Specifically, hypermobile participants presented higher activation to sad scenes in areas implicated in interoceptive representation, feeling states and self-representation (i.e., insular cortex and inferolateral prefrontal cortex) as well as in areas implicated in encoding socially salient visual information (i.e., temporal cortices) and executive control processes (i.e., inferolateral prefrontal cortex) (Adolphs, 2001; Critchley and Harrison, 2013).
Hypermobile participants also revealed enhanced activity to anger scenes within insula, inferotemporal cortex and thalamus.
the enhanced activity within the insular cortex likely supports the association between hypermobility and interoceptive sensitivity (high accuracy in heartbeat detection) and, by extension, its association to anxiety. Our findings show a tendency to greater affective reactivity among hypermobile participants within emotion-related
brain areas.

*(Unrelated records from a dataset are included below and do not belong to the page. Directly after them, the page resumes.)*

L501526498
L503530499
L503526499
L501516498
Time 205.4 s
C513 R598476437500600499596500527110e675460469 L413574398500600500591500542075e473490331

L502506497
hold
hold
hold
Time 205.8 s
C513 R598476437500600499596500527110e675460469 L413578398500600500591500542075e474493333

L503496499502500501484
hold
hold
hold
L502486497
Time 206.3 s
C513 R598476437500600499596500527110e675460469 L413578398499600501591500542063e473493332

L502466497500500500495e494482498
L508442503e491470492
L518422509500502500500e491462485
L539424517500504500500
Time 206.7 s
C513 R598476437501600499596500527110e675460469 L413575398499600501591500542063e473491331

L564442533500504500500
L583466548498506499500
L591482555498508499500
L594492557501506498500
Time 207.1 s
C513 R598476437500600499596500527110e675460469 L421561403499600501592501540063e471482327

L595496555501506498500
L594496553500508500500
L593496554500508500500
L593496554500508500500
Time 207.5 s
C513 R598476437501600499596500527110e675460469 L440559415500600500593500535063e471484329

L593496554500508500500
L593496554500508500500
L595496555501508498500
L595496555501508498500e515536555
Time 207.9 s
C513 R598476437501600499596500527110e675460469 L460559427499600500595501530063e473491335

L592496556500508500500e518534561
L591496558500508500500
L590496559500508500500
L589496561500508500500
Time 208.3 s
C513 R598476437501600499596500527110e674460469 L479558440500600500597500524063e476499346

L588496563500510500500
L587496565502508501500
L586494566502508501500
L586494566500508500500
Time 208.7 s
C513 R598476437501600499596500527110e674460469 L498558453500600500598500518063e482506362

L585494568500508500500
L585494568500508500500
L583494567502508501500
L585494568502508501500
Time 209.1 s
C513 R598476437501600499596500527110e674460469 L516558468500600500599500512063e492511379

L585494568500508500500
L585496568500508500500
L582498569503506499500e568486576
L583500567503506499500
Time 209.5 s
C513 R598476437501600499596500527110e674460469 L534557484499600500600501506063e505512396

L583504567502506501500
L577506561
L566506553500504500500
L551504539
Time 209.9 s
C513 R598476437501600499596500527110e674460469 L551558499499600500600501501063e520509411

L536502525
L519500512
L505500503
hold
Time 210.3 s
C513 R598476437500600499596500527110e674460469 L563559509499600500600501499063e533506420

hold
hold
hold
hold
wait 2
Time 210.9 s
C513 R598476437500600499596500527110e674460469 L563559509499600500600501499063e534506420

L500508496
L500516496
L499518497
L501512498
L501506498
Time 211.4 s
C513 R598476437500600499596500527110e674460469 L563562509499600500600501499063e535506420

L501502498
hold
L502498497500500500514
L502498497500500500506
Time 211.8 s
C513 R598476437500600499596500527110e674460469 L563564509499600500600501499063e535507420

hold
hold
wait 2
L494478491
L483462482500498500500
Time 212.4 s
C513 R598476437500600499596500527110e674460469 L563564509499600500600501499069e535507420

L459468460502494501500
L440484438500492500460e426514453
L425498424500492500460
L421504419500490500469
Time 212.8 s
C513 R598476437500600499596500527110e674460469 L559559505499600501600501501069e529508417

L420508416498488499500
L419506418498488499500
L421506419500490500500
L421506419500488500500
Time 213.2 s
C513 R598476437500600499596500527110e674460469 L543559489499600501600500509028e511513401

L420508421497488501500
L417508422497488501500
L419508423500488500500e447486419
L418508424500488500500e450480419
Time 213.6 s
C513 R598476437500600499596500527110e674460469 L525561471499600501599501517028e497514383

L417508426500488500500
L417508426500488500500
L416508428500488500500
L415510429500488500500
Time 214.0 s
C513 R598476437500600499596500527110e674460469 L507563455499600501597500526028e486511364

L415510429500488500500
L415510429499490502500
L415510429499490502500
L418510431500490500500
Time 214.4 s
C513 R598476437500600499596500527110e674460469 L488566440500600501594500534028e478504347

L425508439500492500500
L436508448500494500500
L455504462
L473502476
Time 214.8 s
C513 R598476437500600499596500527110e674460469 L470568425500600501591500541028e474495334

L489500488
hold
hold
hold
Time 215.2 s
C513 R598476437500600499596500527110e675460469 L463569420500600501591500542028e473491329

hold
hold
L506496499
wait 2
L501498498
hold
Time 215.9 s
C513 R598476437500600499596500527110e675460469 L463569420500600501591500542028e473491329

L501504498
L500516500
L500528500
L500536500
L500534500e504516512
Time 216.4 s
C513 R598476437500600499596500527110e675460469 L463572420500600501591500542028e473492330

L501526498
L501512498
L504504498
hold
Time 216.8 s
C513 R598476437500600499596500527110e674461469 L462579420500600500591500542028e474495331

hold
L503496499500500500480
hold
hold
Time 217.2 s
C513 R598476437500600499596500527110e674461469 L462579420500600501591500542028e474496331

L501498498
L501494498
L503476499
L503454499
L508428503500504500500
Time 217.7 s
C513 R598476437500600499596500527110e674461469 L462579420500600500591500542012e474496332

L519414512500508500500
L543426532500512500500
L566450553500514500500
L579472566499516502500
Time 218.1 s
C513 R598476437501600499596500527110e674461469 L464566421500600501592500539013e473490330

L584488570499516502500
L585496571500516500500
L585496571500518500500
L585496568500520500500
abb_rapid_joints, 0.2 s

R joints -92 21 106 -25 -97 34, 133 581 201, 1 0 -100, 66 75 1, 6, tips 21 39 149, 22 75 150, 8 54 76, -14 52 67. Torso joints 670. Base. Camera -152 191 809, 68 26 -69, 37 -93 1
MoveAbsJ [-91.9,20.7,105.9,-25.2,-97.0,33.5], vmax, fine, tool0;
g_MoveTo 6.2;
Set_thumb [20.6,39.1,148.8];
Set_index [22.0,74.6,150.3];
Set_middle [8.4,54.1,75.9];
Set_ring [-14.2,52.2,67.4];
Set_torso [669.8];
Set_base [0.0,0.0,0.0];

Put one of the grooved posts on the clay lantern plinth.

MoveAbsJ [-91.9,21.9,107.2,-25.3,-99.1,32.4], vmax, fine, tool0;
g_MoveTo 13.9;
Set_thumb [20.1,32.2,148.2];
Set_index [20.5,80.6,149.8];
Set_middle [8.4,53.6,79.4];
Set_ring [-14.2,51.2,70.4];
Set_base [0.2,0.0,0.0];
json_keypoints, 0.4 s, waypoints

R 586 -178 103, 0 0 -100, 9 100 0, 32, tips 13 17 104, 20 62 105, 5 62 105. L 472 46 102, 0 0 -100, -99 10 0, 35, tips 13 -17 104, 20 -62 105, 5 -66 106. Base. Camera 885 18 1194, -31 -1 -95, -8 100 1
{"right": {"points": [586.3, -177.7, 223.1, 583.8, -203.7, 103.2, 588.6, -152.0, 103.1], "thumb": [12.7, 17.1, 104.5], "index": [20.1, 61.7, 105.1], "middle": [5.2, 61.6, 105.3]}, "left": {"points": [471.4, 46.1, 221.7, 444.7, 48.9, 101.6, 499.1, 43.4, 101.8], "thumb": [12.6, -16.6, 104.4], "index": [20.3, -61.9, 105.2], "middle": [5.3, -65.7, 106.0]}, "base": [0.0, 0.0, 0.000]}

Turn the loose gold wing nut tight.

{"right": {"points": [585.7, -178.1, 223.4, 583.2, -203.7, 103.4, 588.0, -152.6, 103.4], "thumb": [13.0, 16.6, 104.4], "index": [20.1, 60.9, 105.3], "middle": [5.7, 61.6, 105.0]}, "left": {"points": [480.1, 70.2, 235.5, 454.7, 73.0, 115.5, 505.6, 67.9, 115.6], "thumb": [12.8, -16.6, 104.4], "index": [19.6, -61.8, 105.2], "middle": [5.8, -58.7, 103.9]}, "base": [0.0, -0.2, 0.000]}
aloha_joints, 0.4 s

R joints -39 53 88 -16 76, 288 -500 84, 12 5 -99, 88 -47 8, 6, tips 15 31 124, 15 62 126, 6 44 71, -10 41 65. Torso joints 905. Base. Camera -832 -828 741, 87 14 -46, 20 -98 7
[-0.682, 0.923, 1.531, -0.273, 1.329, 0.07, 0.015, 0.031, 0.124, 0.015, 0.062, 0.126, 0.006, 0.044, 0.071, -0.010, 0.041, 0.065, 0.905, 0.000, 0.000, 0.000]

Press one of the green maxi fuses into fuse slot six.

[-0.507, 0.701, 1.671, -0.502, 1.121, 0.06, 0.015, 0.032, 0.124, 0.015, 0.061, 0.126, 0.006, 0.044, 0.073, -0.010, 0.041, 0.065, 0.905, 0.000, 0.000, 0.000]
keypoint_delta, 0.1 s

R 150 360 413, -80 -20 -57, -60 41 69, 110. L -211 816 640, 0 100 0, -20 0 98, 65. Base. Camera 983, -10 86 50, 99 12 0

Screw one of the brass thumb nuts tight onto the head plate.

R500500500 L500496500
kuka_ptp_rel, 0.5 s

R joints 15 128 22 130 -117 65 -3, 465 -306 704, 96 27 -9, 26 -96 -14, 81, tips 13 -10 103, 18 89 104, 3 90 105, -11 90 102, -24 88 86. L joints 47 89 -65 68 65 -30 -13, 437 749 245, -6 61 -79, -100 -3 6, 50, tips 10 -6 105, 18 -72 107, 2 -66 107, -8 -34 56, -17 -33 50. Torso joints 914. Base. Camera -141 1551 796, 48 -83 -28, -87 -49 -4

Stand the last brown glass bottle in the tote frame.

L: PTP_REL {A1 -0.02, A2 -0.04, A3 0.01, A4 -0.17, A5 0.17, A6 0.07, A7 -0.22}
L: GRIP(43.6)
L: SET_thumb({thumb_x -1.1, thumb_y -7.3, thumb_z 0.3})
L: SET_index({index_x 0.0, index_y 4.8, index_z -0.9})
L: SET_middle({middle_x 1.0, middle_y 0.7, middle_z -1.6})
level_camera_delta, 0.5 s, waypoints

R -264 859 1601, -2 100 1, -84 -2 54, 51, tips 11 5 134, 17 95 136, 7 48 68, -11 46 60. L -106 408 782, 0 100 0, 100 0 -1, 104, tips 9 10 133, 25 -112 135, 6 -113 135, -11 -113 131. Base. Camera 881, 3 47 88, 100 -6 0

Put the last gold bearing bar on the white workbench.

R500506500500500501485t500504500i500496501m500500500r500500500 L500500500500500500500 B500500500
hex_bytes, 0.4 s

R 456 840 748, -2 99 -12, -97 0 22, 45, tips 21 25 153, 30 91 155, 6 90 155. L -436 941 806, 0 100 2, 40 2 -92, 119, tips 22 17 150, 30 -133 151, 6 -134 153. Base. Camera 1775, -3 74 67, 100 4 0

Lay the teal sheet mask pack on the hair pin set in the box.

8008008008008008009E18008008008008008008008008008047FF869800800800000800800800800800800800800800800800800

Thus, hypermobile individuals do not only have greater interoceptive sensitivity but also higher emotional reactivity to visual stimuli with affective salience.
Higher affective reactivity is described in people with anxiety disorders, particularly social anxiety disorder, where patients also display hyper-reactivity within similar brain regions (Goldin et al., 2009).
To conclude, we present the first functional laboratory and neuroimaging study of the relationship between anxiety and hypermobility that also examines interoceptive sensitivity (heartbeat detection). The interactions observed between anxiety, hypermobility and interoception, as well as the differences in the activity of particular emotional brain regions; provide an essential basis for future research constitutional factors underpinning anxiety disorders. Moreover, our findings have the potential to inform innovation in therapeutic approaches.